Other molecular targets that recently garnered attention for their therapeutic potential to treat HF include phosphodiesterase-9 (109) and histone deacetylases such as HDAC9 (110). These mechanisms appear as genes of interest in the cardiac hypertrophy and fibrosis networks presented in Figure 4A that are significantly altered in this translational model of cardio-metabolic HF. Considered together, the results of this study reveal a number of cellular mechanisms potentially applicable to a cardio-metabolic phenotype characterized by diet and comorbidity-driven inflammation. Accordingly, these data provide numerous avenues of exploration that we believe could be tested in this new preclinical platform of cardio-metabolic HF.

Study limitations

The assessment of cardiac reserve is powerful as a diagnostic tool for assessing HF. In the present study, we assessed cardiac reserve at only the cellular level. Our group has a history of using both exercise and dobutamine dose−response protocols in the catheter laboratory to assess cardiac reserve in vivo 22, 23, 24, 25, 27, 111, 112, 113. Although practical considerations (including an extensive focus on the transcriptome) limited our ability to perform these experiments, examination of cardiac reserve in future studies will be important to the continued verification of HF in this model. A comprehensive examination of cardiomyocyte calcium fluxes was not performed, and the functional changes in calcium handling proteins in this disease model remain to be determined. We anticipate these changes are multifactorial based on our findings, and suggest complex changes in expression and/or post-translational modification of multiple calcium handling proteins.
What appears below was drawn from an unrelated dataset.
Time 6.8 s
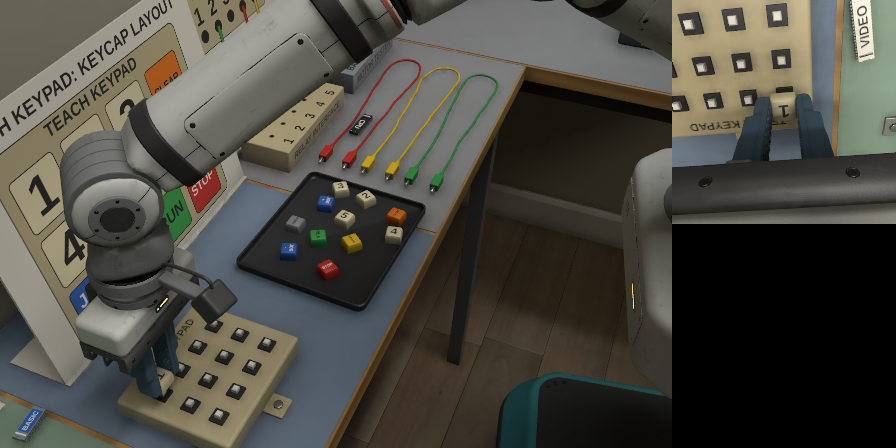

The transcriptome results presented in this study only suggest that certain molecular signatures in the heart share the same profile as observed in other diseases (e.g., renal pathology). By itself, the renal RNA-seq data observed from LV samples was not sufficient to establish etiology or mechanism, and further interrogation of kidney disease and its relationship to developing HF is warranted. A strength of this model is the statistical justification of a strong pathological phenotype in the animals, despite the large variability inherent to disease. Nevertheless, more subtle phenotypes that could be of physiological importance may be difficult to resolve with the present study design, and follow-up studies will be essential to extend the clinical translation of our initial findings.

Conclusions

Our results indicate the combination of pressure-overload and dietary intervention results in a profile of cardio-metabolic HF in Ossabaw swine. This unique preclinical animal model provides the opportunity to enhance our understanding of how metabolic disease interacts with developing HF, as well as a translational opportunity to develop new mechanistic avenues of exploration relevant to pathological conditions when symptoms of both cardio-metabolic disease and HF are present.

COMPETENCY IN MEDICAL KNOWLEDGE: The development of new treatments for HF has suffered from a lack of animal models that encompass the increasingly heterogeneous disease profile of this patient population. This report provides evidence supporting the hypothesis that WD-AB Ossabaw swine displayed an integrated physiological, morphological, and genetic phenotype evocative of cardio metabolic HF.

TRANSLATIONAL OUTLOOK: This new preclinical animal model displayed a distinctive constellation of findings that are conceivably useful to extending the understanding of how pre-existing cardio-metabolic syndrome can contribute to developing HF.